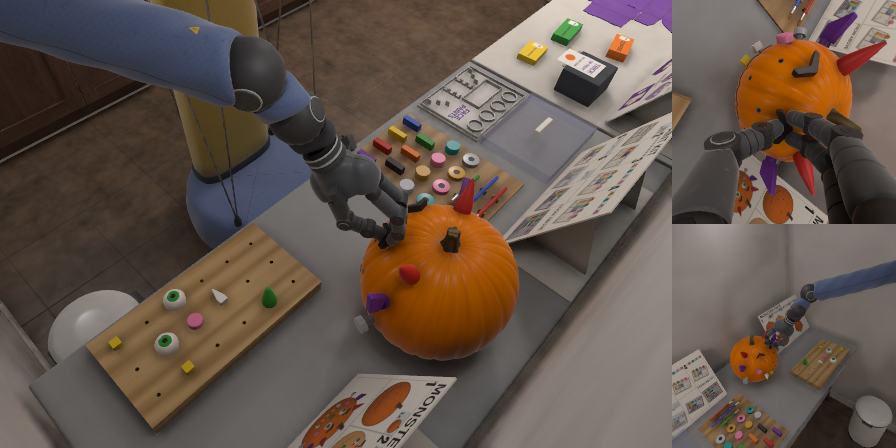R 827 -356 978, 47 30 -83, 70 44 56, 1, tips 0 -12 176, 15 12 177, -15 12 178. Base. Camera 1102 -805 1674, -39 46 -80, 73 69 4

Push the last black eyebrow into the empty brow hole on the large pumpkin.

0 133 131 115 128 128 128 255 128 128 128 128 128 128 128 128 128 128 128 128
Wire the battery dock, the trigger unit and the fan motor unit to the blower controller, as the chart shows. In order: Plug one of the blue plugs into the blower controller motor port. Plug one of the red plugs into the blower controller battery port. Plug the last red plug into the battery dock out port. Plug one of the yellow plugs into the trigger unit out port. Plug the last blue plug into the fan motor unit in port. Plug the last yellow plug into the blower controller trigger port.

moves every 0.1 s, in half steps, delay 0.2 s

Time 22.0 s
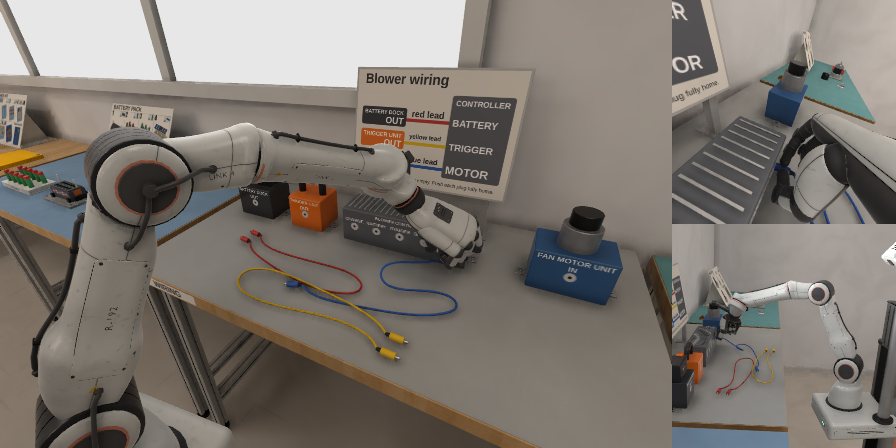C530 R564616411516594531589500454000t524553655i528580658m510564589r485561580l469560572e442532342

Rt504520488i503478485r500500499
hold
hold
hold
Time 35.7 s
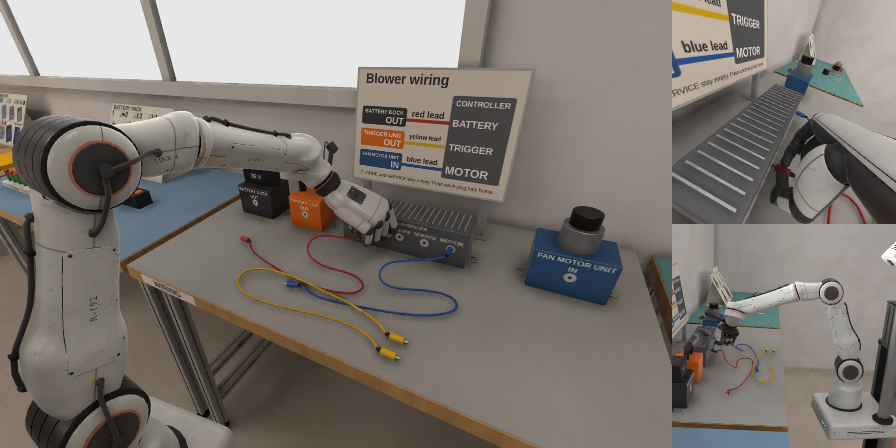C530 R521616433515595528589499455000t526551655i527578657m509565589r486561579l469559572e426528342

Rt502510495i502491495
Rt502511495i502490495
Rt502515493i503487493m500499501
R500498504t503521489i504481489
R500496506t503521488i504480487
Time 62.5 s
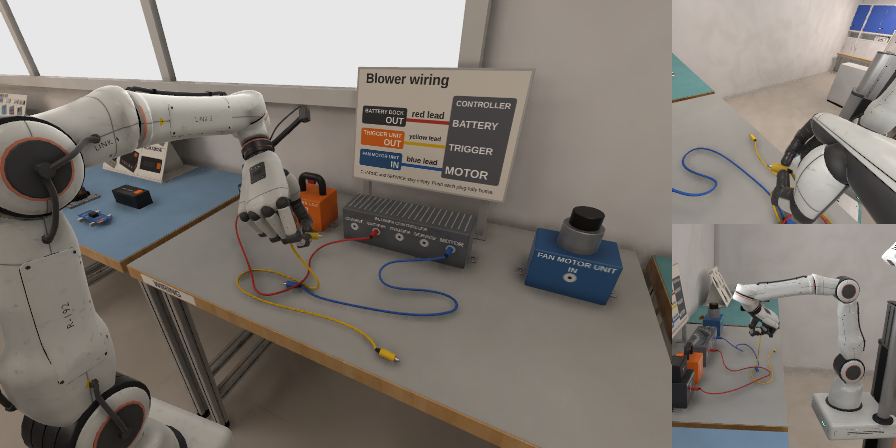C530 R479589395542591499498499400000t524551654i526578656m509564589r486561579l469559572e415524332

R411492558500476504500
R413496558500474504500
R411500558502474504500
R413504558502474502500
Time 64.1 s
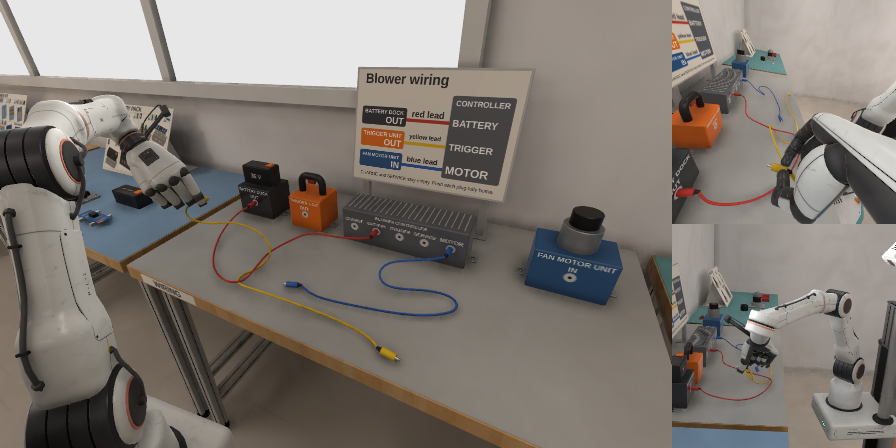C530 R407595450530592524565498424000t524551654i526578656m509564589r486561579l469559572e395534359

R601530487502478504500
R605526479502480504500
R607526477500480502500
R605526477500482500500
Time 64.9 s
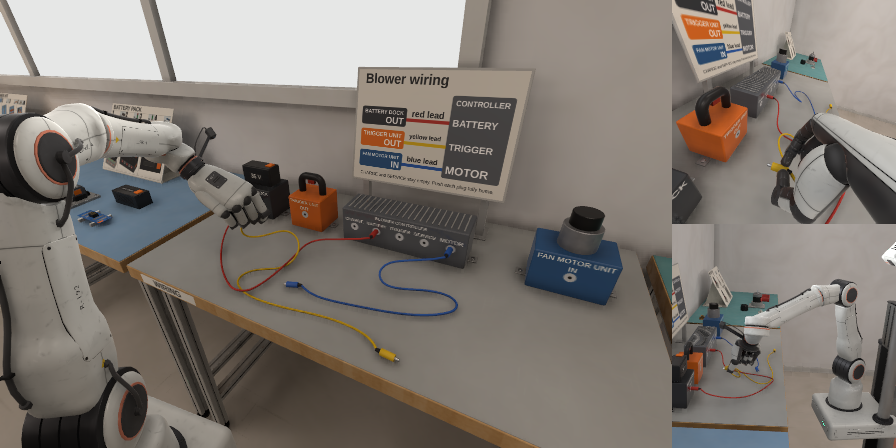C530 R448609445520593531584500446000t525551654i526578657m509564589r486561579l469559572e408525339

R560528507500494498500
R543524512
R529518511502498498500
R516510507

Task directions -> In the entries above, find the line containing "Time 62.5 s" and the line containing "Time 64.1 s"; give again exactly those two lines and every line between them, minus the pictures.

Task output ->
Time 62.5 s
C530 R479589395542591499498499400000t524551654i526578656m509564589r486561579l469559572e415524332

R411492558500476504500
R413496558500474504500
R411500558502474504500
R413504558502474502500
Time 64.1 s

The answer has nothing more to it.